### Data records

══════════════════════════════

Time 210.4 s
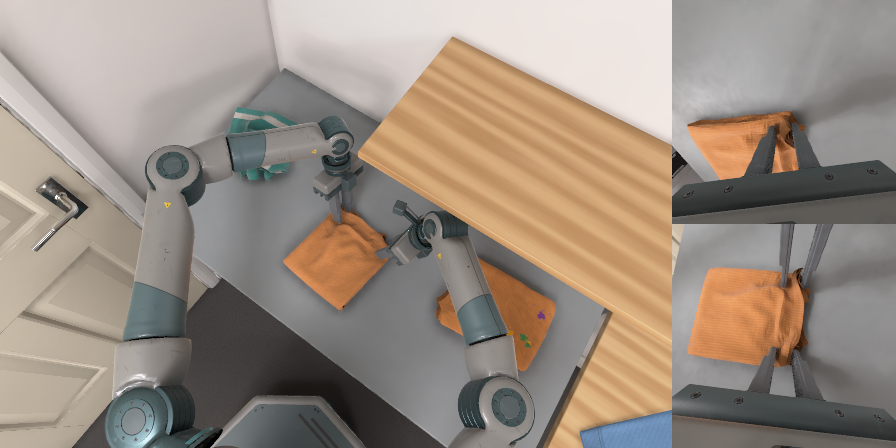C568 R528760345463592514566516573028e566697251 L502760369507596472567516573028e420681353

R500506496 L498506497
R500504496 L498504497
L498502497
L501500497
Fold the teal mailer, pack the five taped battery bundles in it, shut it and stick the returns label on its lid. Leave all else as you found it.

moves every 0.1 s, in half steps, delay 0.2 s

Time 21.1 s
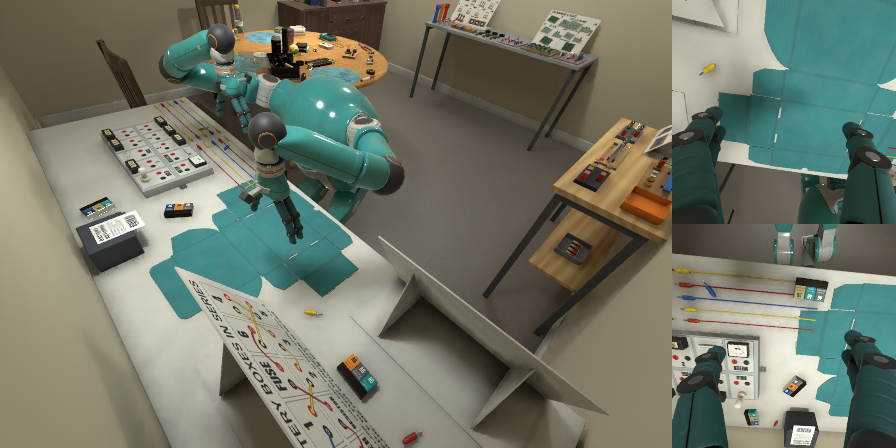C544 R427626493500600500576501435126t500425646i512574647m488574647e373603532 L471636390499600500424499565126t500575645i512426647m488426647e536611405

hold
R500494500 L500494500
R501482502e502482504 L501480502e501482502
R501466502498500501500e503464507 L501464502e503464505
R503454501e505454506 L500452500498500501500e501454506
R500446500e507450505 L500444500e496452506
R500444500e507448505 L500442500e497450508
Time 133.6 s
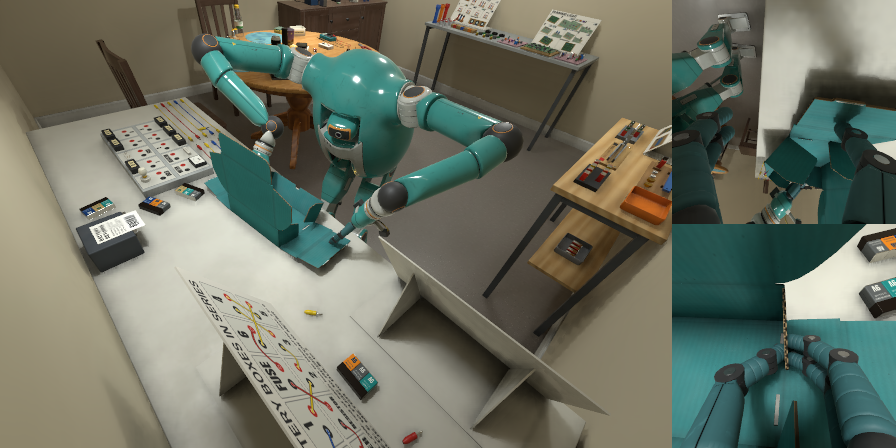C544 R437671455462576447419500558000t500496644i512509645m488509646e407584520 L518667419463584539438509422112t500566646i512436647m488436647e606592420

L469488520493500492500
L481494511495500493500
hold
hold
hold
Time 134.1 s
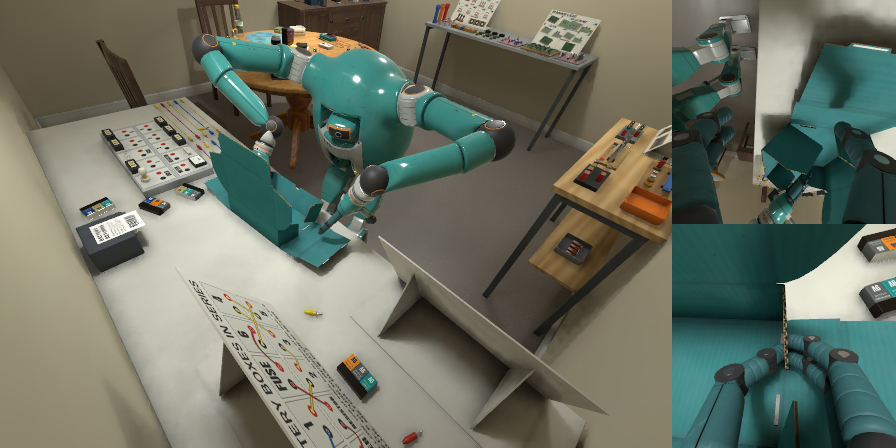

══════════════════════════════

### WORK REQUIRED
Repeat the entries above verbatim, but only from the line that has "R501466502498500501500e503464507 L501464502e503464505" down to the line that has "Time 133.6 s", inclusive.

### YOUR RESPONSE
R501466502498500501500e503464507 L501464502e503464505
R503454501e505454506 L500452500498500501500e501454506
R500446500e507450505 L500444500e496452506
R500444500e507448505 L500442500e497450508
Time 133.6 s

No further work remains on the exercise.